The objectives of this projects are the following:

  1. Provide a C++ implementation of Karger, Klein & Tarjan algorithm for finding MSTs in expected linear time available.
  2. Benchmark the implementation against standard MST methods (Kruskal, Prim, Boruvka)

Assumptions regarding input graphs:

  1. All implementations of this project assume that the edge weights are unique, this is mentioned on the KKT paper as a requirement and it simplifies the design/analysis of the algorithm.
  2. We are at all times dealing with undirected graphs!!

How to build the project

  1. Install Bazel

  2. Run the following command on your command line:

    $ bazel build :all

How to run tests

  1. Build the project in the way described above

  2. Run the following command at your command line:

    $ bazel test :all --cache_test_results=no

How to run benchmarks

  1. Build the project as described above

  2. Run the following command at your command line:

    $ bazel run benchmark:mst_benchmark -c opt

Benchmark Comments

All MST algorithms have been tested with random undirected connected graphs with unique discrete edge weights.
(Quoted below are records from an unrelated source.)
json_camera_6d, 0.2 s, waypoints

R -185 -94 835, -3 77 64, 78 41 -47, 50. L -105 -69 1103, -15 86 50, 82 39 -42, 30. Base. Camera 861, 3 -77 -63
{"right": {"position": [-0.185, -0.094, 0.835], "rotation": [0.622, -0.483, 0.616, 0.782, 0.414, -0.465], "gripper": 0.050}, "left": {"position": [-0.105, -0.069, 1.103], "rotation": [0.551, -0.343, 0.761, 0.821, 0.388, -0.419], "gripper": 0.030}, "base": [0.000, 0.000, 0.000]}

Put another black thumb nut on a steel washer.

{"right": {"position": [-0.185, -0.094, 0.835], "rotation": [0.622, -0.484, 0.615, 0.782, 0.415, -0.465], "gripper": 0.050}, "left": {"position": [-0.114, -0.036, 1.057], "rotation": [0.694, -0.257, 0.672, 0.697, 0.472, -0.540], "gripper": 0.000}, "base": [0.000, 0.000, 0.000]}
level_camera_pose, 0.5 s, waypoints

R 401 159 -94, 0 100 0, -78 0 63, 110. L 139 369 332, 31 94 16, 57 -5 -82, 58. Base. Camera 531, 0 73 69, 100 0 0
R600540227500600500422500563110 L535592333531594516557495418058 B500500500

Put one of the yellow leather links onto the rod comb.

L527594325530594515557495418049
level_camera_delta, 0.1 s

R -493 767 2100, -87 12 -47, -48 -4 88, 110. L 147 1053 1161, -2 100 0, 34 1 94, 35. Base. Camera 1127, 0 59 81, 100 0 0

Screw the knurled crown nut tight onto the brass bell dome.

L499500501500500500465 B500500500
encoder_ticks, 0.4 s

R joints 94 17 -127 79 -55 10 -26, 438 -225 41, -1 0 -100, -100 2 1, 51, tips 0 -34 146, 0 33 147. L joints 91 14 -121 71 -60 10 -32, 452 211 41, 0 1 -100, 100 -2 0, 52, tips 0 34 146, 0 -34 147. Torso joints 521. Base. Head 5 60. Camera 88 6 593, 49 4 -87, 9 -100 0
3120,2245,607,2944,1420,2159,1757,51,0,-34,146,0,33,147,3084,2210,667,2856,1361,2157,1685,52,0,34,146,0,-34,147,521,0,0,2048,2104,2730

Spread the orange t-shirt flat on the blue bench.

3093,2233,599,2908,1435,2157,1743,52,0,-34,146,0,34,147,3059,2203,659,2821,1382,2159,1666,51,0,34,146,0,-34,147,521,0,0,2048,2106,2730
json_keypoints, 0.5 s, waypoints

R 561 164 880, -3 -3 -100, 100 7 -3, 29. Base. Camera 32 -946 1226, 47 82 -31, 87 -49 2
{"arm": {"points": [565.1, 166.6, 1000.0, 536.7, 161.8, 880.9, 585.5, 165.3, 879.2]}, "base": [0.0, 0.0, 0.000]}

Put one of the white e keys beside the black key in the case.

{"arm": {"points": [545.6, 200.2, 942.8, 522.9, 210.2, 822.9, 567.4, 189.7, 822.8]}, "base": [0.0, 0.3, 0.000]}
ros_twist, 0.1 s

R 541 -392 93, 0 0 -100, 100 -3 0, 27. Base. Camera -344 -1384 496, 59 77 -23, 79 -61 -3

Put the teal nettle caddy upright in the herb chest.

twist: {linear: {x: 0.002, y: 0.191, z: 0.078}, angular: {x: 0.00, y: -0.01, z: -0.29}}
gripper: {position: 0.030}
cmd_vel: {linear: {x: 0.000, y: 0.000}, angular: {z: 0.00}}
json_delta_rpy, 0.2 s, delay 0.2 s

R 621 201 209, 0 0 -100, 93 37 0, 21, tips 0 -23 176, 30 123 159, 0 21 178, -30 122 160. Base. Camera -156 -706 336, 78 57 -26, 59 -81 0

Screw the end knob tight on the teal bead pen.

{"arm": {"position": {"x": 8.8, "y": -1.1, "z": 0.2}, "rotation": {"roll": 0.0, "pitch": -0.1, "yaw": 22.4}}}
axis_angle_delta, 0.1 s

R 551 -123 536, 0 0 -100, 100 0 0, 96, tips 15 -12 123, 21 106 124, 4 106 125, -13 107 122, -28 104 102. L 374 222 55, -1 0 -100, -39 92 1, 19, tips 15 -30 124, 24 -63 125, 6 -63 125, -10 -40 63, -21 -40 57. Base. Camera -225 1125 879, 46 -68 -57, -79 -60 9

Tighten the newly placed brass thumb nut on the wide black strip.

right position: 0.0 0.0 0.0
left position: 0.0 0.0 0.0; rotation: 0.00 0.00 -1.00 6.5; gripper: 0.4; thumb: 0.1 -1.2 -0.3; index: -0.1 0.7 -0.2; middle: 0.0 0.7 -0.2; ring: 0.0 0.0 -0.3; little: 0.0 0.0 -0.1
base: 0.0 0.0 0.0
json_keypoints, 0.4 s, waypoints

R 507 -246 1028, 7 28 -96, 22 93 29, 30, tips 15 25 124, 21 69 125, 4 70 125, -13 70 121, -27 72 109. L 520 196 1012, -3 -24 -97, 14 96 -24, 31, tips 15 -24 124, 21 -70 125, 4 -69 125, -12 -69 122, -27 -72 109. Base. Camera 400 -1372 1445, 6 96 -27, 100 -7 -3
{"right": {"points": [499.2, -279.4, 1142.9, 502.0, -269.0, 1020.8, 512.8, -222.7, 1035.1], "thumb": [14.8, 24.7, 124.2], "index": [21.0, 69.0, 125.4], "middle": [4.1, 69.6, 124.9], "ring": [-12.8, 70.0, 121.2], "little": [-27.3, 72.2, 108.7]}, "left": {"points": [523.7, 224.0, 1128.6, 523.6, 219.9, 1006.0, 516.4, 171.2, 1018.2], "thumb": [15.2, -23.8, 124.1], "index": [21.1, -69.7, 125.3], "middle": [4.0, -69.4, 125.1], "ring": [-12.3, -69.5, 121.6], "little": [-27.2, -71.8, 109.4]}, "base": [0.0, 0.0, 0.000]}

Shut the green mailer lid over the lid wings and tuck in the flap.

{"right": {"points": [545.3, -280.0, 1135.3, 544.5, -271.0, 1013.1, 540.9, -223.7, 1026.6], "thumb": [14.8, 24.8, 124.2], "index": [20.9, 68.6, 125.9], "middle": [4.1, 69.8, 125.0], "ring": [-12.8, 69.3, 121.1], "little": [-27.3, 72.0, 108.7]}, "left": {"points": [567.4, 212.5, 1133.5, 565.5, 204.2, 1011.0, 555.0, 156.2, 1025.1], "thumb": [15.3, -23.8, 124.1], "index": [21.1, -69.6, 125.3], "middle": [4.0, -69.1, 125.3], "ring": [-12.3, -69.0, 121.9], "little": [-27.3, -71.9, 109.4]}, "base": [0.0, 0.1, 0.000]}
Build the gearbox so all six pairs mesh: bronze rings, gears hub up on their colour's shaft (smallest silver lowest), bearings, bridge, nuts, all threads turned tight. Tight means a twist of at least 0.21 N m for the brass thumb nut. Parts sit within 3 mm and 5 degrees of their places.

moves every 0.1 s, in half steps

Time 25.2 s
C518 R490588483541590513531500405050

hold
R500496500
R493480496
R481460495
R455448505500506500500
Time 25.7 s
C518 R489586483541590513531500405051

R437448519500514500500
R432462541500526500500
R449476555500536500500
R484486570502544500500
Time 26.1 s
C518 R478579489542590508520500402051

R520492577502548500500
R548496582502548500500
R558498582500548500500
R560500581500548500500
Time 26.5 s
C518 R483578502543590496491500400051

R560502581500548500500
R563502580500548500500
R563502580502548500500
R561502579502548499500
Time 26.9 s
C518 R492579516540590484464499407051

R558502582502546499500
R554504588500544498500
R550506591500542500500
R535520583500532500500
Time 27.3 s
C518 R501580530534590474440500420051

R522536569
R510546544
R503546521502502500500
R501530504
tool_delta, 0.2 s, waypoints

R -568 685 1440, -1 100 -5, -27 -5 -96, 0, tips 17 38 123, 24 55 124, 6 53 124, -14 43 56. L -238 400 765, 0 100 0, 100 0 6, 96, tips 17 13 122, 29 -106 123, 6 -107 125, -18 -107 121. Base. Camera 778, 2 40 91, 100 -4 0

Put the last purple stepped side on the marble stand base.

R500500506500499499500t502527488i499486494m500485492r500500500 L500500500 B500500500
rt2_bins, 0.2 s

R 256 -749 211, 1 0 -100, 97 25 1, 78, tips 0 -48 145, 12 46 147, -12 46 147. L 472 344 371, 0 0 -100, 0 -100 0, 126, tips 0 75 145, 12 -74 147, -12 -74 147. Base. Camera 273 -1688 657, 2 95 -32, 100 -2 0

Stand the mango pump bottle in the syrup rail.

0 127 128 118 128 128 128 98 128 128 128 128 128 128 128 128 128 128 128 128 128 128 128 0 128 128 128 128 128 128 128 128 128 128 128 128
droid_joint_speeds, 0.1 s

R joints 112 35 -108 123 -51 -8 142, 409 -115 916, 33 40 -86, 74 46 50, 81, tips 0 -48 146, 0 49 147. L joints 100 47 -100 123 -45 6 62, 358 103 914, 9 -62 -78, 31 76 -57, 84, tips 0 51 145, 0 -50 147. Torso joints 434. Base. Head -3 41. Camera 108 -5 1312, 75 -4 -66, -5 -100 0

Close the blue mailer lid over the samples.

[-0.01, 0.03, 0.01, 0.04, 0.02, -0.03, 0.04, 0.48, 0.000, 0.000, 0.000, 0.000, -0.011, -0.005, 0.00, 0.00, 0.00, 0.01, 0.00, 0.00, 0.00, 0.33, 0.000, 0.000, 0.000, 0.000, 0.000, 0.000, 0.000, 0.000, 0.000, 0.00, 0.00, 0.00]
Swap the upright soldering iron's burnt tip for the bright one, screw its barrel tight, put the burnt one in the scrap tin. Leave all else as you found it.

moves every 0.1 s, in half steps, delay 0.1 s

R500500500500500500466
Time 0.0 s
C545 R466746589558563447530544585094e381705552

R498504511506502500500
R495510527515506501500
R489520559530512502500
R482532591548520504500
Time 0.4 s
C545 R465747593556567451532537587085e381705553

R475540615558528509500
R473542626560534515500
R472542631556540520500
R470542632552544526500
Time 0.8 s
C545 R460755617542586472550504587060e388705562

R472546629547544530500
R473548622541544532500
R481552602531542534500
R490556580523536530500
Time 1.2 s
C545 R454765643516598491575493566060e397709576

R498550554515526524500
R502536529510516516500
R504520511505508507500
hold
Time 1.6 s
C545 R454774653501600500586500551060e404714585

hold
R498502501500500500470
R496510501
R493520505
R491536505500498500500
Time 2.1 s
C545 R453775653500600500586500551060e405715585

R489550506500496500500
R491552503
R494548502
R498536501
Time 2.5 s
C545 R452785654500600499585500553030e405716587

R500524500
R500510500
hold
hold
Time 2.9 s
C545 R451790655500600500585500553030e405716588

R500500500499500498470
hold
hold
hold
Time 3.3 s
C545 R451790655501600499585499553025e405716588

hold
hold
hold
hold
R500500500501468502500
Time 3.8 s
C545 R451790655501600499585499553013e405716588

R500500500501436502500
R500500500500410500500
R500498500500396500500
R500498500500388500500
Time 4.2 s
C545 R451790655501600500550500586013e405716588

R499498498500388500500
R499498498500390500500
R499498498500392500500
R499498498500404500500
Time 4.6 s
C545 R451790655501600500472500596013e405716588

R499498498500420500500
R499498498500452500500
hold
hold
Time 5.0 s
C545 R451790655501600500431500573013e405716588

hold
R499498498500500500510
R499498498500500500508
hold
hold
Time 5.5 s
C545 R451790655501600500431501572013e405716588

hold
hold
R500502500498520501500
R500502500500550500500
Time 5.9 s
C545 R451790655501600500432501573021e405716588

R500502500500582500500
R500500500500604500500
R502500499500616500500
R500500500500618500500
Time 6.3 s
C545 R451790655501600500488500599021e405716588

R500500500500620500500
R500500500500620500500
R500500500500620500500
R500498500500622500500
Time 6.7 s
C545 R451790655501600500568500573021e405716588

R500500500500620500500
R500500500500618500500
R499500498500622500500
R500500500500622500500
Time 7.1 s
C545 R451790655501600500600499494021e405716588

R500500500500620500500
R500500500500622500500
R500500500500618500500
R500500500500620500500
The runtime complexity has been estimated automatically by using google/benchmark

Results

  1. The KKT implementation provided has a linear behavior in practice (in the datasets tested). See results in the benchmark.txt file for the repo.
  2. All the other tested algorithms don't have linear complexity in theory and this is also true for the benchmark graph instances.
  3. The KKT algorithm still performed poorly compared to the other algorithms, because of a huge constant factor.